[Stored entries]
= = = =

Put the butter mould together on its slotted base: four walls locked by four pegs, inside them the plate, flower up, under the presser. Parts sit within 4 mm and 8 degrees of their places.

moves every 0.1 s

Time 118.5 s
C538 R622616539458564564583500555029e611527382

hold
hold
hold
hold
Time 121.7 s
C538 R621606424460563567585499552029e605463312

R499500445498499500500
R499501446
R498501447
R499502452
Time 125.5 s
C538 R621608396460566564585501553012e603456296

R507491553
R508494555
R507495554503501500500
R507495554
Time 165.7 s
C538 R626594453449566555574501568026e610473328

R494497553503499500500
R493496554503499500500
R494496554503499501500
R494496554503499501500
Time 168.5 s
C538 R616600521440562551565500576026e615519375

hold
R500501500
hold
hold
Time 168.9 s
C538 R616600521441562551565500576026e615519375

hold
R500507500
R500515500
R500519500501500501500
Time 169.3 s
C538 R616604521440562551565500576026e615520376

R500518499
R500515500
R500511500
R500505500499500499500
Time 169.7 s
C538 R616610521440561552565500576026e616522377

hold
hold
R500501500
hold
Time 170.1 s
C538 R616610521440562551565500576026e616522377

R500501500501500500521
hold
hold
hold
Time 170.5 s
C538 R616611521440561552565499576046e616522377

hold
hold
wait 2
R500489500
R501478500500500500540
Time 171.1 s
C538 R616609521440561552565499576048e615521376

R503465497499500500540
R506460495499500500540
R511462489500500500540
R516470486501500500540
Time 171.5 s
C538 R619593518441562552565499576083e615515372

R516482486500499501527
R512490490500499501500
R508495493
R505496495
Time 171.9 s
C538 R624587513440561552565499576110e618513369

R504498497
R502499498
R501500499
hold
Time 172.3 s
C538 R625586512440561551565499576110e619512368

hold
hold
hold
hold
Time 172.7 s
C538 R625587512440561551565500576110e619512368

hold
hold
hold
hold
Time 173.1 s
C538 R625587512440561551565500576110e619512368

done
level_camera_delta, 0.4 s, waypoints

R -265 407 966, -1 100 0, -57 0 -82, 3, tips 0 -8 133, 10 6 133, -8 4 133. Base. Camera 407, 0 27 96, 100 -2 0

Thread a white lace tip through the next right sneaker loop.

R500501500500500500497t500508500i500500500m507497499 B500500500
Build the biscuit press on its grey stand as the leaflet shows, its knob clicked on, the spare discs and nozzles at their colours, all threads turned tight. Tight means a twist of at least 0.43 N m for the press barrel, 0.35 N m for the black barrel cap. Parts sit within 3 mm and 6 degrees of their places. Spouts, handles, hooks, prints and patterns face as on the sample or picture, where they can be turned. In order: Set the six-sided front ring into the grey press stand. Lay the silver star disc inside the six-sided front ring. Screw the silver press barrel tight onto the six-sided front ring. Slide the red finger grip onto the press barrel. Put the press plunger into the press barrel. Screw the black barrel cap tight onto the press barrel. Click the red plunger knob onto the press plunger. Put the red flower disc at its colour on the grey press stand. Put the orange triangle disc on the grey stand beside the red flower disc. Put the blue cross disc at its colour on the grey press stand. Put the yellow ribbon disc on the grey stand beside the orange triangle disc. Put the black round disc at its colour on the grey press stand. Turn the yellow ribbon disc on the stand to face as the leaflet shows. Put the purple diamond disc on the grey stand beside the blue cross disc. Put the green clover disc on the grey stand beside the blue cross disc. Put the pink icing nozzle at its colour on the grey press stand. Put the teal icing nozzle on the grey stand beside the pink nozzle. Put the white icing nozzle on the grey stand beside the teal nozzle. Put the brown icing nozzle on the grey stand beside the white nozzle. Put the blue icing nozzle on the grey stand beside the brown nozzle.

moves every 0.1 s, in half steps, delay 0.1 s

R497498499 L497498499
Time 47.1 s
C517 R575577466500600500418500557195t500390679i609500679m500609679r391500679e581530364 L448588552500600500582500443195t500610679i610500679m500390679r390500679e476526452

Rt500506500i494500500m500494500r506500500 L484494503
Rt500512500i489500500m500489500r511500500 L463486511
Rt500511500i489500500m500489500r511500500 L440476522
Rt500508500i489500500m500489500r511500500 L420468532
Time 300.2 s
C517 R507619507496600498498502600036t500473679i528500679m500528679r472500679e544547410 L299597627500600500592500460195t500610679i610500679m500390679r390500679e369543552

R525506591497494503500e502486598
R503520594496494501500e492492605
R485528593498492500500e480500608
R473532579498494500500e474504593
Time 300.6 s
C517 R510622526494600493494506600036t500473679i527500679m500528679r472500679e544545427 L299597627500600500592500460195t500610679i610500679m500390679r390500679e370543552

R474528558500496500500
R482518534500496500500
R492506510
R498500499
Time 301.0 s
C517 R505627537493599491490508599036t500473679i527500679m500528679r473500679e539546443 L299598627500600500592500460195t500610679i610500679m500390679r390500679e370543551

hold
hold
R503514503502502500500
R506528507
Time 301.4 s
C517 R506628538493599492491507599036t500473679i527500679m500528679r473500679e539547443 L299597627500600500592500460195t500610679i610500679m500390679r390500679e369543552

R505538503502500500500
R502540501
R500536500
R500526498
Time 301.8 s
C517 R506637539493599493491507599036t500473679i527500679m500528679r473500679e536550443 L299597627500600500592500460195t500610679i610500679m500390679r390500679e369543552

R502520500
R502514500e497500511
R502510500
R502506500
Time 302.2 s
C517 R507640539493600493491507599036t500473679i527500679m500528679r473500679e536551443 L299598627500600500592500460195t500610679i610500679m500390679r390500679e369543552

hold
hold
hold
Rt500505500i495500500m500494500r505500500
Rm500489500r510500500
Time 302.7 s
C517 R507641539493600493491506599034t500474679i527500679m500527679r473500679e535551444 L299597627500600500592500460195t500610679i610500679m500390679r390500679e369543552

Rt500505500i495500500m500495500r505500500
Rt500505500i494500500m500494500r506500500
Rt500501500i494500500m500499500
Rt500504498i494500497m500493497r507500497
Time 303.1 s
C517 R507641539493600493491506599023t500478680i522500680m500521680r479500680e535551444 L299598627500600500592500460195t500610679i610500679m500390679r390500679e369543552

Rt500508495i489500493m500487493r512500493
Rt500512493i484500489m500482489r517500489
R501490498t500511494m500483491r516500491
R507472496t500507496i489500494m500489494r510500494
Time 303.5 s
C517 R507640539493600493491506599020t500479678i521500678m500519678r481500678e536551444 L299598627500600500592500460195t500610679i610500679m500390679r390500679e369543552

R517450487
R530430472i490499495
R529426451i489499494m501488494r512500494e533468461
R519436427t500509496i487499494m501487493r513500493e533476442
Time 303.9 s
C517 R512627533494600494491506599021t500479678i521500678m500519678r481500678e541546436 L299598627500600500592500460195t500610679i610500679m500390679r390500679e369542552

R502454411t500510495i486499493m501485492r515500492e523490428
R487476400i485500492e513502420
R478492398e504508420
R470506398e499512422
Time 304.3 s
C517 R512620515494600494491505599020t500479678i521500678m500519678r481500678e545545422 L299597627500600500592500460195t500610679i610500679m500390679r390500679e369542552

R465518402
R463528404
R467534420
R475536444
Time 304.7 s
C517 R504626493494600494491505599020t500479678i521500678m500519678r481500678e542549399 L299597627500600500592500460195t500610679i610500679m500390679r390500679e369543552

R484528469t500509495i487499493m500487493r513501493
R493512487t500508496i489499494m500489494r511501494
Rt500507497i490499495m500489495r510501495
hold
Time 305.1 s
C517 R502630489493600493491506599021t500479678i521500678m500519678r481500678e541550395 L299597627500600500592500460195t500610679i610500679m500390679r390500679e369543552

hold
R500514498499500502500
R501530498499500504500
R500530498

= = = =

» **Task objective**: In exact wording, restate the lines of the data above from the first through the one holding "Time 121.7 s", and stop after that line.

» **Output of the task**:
Put the butter mould together on its slotted base: four walls locked by four pegs, inside them the plate, flower up, under the presser. Parts sit within 4 mm and 8 degrees of their places.

moves every 0.1 s

Time 118.5 s
C538 R622616539458564564583500555029e611527382

hold
hold
hold
hold
Time 121.7 s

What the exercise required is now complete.